There are several gum grafting techniques, each designed to address specific periodontal concerns. Each type of gum graft is recommended based on the degree of gum recession, the extent to which the cheek can pull on the surgical site during daily activities, and whether or not your gums have receded in between the teeth or just on the front surface.
All gum graft surgeries involve harvesting donor tissue from another part of the mouth and attaching it where the gums have receded. Your periodontist will walk you through each of these gum grafting techniques and recommend the best type based on your specific case and oral health history. Your periodontist then uses this trap door to find and remove a piece of connective tissue underneath, and stitch it on the spot where your gums have receded.
Out of all the gum grafting techniques, this is the most commonly performed. The difference is that the tissue used is from the top layer of the palate and grafted onto the area that needs more gum tissue due to thinning. This technique prevents further recession by taking a piece of gum tissue from one place and grafting it onto another.
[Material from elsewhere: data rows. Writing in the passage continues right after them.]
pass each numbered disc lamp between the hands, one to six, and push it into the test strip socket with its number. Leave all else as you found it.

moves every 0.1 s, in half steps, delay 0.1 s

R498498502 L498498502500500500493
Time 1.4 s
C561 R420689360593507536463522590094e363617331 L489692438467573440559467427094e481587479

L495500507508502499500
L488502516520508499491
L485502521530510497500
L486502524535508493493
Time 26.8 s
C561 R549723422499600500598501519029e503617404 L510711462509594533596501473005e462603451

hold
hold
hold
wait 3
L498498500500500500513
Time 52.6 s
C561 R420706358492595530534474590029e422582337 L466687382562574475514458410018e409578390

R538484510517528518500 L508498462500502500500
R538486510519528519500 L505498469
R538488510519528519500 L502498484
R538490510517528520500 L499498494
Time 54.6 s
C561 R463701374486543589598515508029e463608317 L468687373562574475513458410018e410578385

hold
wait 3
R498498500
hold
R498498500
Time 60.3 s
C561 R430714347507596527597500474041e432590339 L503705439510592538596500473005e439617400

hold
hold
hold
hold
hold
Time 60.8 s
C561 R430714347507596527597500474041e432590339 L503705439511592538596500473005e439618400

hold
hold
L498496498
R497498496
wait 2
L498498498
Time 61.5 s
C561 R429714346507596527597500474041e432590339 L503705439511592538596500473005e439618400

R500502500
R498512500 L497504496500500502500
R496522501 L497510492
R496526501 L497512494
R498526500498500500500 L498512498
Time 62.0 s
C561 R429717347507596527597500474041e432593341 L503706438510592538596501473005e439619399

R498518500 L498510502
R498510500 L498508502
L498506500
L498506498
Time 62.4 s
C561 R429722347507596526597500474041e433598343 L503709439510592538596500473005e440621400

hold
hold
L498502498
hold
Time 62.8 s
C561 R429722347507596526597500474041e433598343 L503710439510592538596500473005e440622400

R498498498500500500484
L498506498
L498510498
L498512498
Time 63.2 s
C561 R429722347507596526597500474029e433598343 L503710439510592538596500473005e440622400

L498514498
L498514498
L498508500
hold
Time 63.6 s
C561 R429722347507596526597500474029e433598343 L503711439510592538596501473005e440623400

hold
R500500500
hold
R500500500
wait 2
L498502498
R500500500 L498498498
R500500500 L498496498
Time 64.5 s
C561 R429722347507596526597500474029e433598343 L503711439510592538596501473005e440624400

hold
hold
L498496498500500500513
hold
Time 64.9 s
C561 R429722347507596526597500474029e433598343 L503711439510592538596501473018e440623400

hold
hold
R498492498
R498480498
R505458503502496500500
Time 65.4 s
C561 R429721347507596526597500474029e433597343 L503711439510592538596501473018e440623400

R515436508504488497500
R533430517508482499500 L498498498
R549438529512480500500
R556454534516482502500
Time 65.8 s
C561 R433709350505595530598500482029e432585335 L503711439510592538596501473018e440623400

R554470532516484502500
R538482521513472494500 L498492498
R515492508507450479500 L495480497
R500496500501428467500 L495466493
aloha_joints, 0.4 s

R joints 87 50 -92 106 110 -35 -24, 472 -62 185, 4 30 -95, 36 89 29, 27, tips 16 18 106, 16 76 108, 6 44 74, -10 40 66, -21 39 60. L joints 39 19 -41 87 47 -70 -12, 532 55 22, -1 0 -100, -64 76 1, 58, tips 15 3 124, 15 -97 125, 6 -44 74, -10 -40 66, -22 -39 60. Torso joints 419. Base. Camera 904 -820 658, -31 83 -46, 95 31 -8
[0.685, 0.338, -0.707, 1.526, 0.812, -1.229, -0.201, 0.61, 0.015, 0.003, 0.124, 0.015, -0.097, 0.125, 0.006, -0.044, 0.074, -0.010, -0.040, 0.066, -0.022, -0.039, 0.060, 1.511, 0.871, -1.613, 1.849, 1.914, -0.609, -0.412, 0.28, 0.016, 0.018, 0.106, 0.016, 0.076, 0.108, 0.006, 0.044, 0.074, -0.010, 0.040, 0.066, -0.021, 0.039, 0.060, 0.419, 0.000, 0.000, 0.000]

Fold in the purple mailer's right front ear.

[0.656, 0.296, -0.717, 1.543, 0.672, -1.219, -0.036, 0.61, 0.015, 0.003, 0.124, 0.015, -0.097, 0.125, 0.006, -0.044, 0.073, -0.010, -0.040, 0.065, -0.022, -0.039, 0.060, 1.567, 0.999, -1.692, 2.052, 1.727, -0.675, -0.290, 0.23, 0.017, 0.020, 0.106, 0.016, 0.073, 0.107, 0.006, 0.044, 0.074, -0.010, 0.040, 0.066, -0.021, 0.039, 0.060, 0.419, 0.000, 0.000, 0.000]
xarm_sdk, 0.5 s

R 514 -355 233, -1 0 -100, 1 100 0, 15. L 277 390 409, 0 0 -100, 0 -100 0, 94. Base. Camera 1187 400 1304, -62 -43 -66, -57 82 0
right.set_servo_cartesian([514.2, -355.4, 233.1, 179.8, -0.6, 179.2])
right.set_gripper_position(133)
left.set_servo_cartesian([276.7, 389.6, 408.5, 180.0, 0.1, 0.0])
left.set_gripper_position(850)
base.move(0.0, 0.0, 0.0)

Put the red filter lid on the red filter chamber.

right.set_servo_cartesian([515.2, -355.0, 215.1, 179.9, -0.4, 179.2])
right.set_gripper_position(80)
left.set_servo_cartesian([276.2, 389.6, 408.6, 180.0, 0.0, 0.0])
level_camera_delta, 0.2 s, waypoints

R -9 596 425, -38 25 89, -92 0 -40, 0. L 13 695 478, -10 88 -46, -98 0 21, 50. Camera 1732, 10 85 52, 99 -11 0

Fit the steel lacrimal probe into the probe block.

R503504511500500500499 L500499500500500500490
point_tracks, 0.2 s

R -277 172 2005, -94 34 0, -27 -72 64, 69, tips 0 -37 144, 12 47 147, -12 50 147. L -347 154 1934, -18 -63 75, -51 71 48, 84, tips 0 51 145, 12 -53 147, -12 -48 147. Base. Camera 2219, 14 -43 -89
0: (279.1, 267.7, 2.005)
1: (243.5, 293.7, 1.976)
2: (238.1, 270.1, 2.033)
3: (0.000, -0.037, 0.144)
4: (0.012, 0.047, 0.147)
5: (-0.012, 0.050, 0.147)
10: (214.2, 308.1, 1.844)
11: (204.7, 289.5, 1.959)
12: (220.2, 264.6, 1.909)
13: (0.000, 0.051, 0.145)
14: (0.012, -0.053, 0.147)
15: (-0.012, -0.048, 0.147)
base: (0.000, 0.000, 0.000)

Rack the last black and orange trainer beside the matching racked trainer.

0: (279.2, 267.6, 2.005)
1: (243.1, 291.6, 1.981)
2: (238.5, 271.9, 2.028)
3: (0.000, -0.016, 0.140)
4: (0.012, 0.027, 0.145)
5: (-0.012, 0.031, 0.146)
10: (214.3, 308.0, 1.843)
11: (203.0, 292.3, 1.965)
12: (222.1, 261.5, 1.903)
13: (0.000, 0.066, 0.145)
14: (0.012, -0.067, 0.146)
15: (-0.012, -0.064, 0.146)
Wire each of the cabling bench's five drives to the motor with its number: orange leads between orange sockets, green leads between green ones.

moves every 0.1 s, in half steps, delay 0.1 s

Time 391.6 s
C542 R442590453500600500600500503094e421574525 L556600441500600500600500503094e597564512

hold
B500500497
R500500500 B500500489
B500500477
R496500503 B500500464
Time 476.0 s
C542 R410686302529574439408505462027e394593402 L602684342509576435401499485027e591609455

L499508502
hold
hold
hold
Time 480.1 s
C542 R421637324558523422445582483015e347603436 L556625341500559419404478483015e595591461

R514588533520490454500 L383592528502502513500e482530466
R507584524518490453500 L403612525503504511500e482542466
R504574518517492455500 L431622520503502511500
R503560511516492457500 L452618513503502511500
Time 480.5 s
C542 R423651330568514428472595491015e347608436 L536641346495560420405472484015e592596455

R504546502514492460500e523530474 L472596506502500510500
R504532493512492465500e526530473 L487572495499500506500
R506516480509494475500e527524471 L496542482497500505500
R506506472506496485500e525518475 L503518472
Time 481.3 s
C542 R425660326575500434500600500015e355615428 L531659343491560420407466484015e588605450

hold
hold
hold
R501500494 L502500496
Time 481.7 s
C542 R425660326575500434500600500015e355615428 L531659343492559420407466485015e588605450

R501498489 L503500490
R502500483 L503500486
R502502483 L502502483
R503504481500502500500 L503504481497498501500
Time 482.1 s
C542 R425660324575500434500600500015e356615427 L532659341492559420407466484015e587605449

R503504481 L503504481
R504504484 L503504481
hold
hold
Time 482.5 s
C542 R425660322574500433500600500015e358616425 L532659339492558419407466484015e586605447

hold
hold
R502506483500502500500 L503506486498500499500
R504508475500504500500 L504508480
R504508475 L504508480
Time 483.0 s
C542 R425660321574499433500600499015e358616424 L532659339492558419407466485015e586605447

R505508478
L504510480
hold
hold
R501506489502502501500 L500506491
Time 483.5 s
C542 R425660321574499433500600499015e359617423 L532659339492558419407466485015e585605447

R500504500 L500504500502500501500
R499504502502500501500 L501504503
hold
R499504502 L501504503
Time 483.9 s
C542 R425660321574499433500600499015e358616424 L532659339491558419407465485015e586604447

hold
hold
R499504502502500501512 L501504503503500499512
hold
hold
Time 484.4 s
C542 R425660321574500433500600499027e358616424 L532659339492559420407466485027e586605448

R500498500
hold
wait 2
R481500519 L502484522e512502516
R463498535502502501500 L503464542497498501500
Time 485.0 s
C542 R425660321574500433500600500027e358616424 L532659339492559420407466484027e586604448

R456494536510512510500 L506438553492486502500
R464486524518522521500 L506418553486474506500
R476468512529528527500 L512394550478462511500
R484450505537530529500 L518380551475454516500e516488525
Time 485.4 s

A pedicle graft involves grafting tissue harvested closer to the site of recession using a flap. The only requirement is, you need to have a lot of healthy gum tissue surrounding the receding area — perhaps less than ideal when the recession is already wide. In severe cases where much of the gums have receded, or if your periodontist has to cover the gum area of upwards of five teeth, an alternative graft may be recommended.
Largely receded gums would require harvesting a sizable portion of the palate tissue, which then becomes unsafe. Instead, cadaver or porcine harvested from pigs grafts are used to ensure full coverage of the receded areas.
It simply involves a consultation with your periodontist to understand how severe your recession issue is, and the best gum grafting technique for your case.